Он призвал в секунданты гогочущих мартышек и пырнул меня рогатиной в бок…
Я вскрикнул от боли, подскочил и долбанулся теменем о ледяной камень. Оттолкнувшаяся от меня острыми копытцами косуля прыгнула на стену и рванулась к выходу. Путь ей преградили старшие вампиры стаи. Я спрятался под медвежьей шубой, оставив щелку для обозрения пещеры. Несчастная косуля притормозила перед моими собратьями и, развернувшись, ударила передними копытами в стену, словно пытаясь пробить себе путь к свободе.
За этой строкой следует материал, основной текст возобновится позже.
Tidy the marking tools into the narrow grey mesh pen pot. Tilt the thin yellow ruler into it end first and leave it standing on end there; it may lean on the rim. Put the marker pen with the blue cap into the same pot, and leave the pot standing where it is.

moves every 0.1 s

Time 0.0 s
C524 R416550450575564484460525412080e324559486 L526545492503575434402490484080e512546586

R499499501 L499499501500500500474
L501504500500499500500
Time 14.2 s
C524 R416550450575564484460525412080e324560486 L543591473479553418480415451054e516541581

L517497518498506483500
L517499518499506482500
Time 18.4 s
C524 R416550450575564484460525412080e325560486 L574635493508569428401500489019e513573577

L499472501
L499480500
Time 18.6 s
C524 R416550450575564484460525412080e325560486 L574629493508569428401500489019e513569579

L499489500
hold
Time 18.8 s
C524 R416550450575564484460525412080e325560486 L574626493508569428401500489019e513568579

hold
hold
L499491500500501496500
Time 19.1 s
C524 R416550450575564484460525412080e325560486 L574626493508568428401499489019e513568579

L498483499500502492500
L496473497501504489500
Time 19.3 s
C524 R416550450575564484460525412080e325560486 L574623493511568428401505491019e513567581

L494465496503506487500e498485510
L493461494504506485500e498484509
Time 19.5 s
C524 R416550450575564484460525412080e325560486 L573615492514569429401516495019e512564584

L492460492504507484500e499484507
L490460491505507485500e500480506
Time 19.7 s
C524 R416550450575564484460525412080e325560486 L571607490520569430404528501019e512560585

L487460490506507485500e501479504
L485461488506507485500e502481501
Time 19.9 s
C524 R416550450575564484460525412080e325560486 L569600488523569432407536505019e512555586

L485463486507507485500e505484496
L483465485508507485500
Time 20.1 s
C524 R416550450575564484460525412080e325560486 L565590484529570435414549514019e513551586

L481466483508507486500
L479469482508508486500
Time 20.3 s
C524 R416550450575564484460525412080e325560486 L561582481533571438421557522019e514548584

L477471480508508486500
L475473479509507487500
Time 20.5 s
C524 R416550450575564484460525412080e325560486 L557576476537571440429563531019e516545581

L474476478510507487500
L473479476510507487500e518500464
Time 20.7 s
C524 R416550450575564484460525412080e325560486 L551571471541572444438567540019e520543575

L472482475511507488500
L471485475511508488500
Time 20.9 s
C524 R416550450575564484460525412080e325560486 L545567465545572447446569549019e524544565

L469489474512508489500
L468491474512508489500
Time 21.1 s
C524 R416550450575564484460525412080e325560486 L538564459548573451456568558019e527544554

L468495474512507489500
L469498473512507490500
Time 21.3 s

Фома громко и противно захохотал. Косуля металась от стены к стене с жалобными воплями. Я понимал, что должен прекратить ее мучения, но боязнь получить копытом по голове запрещала мне высовываться из мехового укрытия. Отключив инстинкт самосохранения вместе с отголосками совести, я выскочил из-под шубы. Пролетев расстояние до выхода на одной скорости с косулей, я обрушился на нее всей тяжестью, выпуская когти и клыки. Я придавил кричащее вырывающееся животное к полу и вонзил зубы в яремную вену, впрыскивая яд. Косуля затихла, но ее сердце продолжало биться, пока почти вся ее кровь не перетекла в мой желудок.
Покончив с ужином, я уткнулся лицом в мохнатую коричневую шкуру и замер. Мне сделалось так плохо, что я утратил связь с собственным телом, не чувствовал разливавшегося по нему тепла жизни. Мне хотелось неподвижно лежать, оплакивать жертву крокодиловыми слезами. Я проклинал себя нынешнего и себя прежнего, вспоминая дичь, сраженную выстрелом из моего охотничьего ружья.
— Молодчина, Барчонок, — похвалил Фома. — Быстренько управился с косулей. Удивил нас.
Его голос вывел меня из транса раскаяния. Я встал, чтобы встретиться с ним лицом к лицу. Мышцы неестественно напряглись, верхняя губа дернулась. Фома с наигранным равнодушием склонил голову и быстрыми урывками втянул воздух.
— Премного благодарен за подношение, — процедил я. — Вечер выдался лихой, как чуется.
От промокших лохмотьев и кожи Фомы пахло шкурой и кровью речного чудовища. Он был сыт, как и прочие вампиры, не исключая Моню. Людмила рискнула повести своих подданных на бой со страшным зверем, чтобы спасти меня от неразумного поступка. Победа над чудовищем вернула ей уважение стаи.
— Да, погуляли на славу, — Фома вздернул подбородок.
«Могли бы и поделиться со мной. Я не пробовал речных чудищ», — насильственное избавление от угрызений совести позволило понять, что кровь косули только разожгла аппетит.
— Собирайся в дорогу, — Фома тронул нижнюю губу ровными белыми зубами, скрывая улыбку. — Неблизкий лежит путь.
Я представил закованных в кандалы бородатых узников. Они томились в кремлевских застенках по несправедливой прихоти царя, обезумевшего от ненависти ко всему миру. Раззадоривая прибаутками свое изуверское удальство, Фома подвергал их мучительным пыткам.
Удерживаясь от оскала, я смотрел в его наглые глаза. Меня не остановило недавнее предупреждение: нельзя заглядывать в глаза сородичу, превосходящему тебя силой.
Фома проигнорировал вызов. Я был для него не соперником и не жертвой, а шутом. Мое неоднозначное поведение привлекло внимание его настоящего соперника. Ахтымбан встал справа от Фомы и перехватил мой взгляд.
Людмила оставила меня наедине с лучшими воинами стаи.